Clearly in this case Massachusetts meant for Ramos to have this privilege to bear arms. Thus, I believe that the civil rights restoration clause of § 921(a)(20) nullified Ramos’ prior conviction for purposes of § 922(g), and on those grounds his conviction under that statute should be reversed.

I disagree that this conclusion means, as the majority fears, that every convicted felon will have his/her civil rights “restored,” at least in part, when he/she is released from prison, probation or parole, making the exception so broad as to swallow § 922(g) entirely. As the majority itself points out, the state of Massachusetts makes an affirmative distinction between individuals it considers felons, and individuals it considers misdemeanants — in Massachusetts, felons are not entitled to carry firearms, while misdemeanants are. Hence, the exception does not swallow the rule. Simply because Massachusetts has not followed the procedure followed by other states, which means enacting legislation specifically restoring the civil rights of an individual, does not grant this court the authority to curtail, through judicial legislation, the discretion given to states by congressional mandate.

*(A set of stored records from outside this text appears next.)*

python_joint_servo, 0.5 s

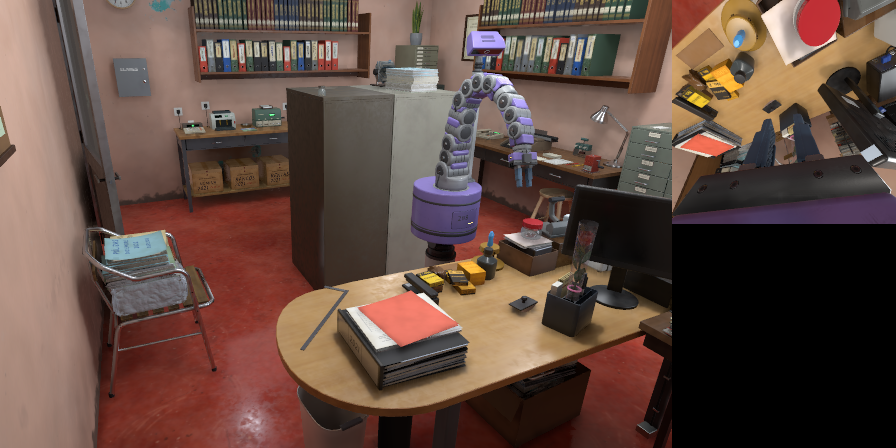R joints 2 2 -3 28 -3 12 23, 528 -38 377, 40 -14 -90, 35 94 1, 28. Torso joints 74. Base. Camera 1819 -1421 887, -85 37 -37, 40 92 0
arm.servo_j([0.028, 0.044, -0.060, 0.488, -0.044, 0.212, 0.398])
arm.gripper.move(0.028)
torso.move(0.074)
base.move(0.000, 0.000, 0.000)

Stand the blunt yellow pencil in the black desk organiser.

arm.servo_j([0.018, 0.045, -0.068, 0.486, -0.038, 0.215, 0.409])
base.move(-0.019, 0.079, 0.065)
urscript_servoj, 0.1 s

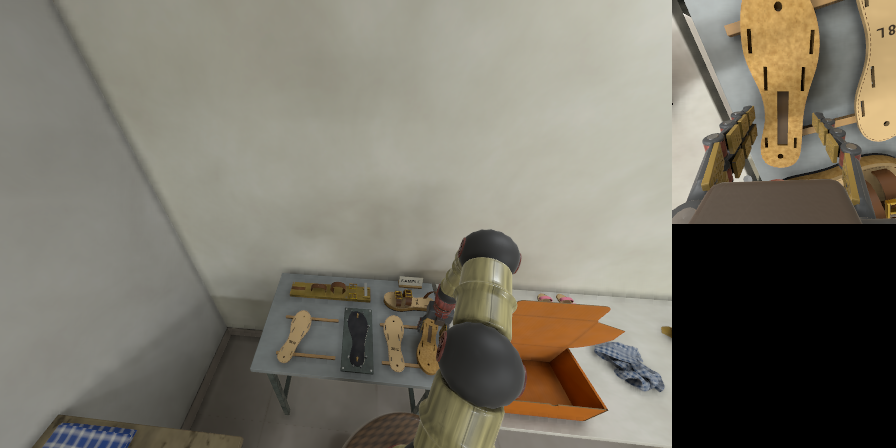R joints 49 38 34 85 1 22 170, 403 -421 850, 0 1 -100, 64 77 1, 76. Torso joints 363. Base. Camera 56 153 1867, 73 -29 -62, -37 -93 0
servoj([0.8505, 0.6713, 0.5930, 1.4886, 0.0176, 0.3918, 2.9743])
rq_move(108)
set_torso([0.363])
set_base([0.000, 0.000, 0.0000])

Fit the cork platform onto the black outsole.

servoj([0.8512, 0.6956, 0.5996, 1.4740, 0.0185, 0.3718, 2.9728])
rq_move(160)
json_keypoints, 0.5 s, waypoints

The intent of § 922(g) is made clear by the majority on page 1009 of its opinion— that persons convicted of serious crimes not be allow to carry weapons. However, Congress grants states a significant amount of discretion to say who is a person convicted of so serious a crime that he/she should not be allowed to carry a weapon. Massachusetts’ judgment on this matter is clear — to allow misdemeanants, like Ramos, to carry weapons. The fact that he had a legal license to carry firearms issued by the State of Massachusetts, in addition a legislation clearly stating that felons, and not misdemeanants, lose the right to carry firearms, is about as “focused” an indication as we can get from a state that persons like Ramos, and those similarly situated, may carry firearms.

It is no surprise that several other federal courts of appeals have arrived at outcomes arguably different from the majority’s. See, e.g., Gómez, supra, 911 F.2d 219; United States v. Dahms, 938 F.2d 131 (9th Cir.1991); Essick, supra, 935 F.2d 28. I see no difference from the Massachusetts’ general legislation taking away the right of a convicted felon to carry a firearm, and the more general civil rights restoration statutes by other states.

As Massachusetts intended to permit Ramos to carry a weapon, and it was this intent by the state which Congress sought to protect through § 922(a)(20), we have no authority to undermine it through judicial interpretation or otherwise.

I dissent.

. See Mass.Gen.Laws Ann. ch. 234A, § 4, subsection 7 (West 1991); Mass.Gen.Laws Ann. ch. 279, § 30 (West 1991); Mass.Gen.Laws Ann. ch. 41, § 96A (West 1991); and Mass.Gen.Laws Ann. ch. 140, § 131.